Laine normande : le Mouton Avranchin

Brebis avranchines

Son berceau est le sud Manche, autour de la ville d’Avranches et la baie du Mont St-Michel. Les moutons qui pâturent les grèves (ou prés-salés) appartenaient traditionnellement aux religieux du Mont St-Michel, à qui ils fournissent laine (pour se vêtir) et peau (comme support d’écriture, appelé vélin)

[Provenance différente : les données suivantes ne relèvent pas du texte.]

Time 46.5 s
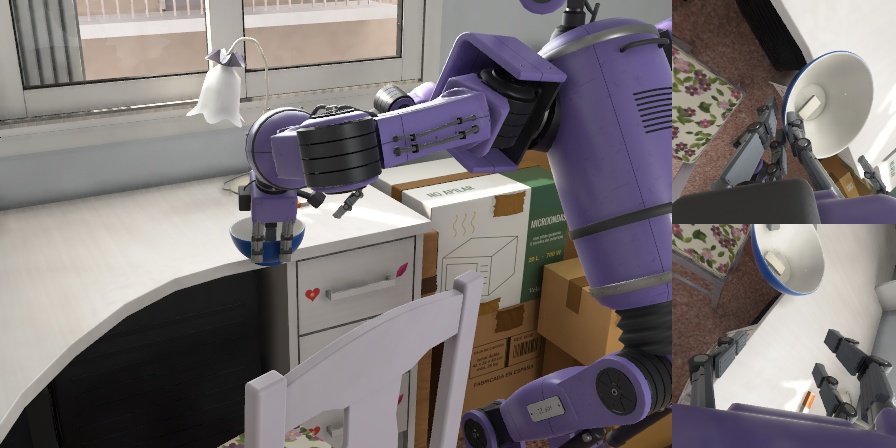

En nous penchant sur le travail des moines-copistes, nous avons découvert qu’ils recouvraient leur table en pierre ou en bois avec un textile pour la rendre bien plane. Cette étoffe était en laine et s’appelait une bure. Elle a par la suite donné naissance au mot « bureau » ! Cette anecdote nous a inspiré et nous avons décidé de recréer un pupitre de moine-copiste, en respectant son ambiance monacale.

Technique mise en œuvre

Le tissage a été choisi, bien que la rudimentaire bure ai souvent résulté d’un feutrage grossier avec les brins de laine considérés comme des déchets. La rencontre d’une talentueuse tisserande, Héloïse Valet, nous a donné très envie de collaborer.

Le fil provient de notre travail de collecte et mutualisation d’une dizaine d’éleveurs. Ils s’appellent Jean-Pierre, Séréna, Aurélie, Benoît, Virginie,… et sont tous normands !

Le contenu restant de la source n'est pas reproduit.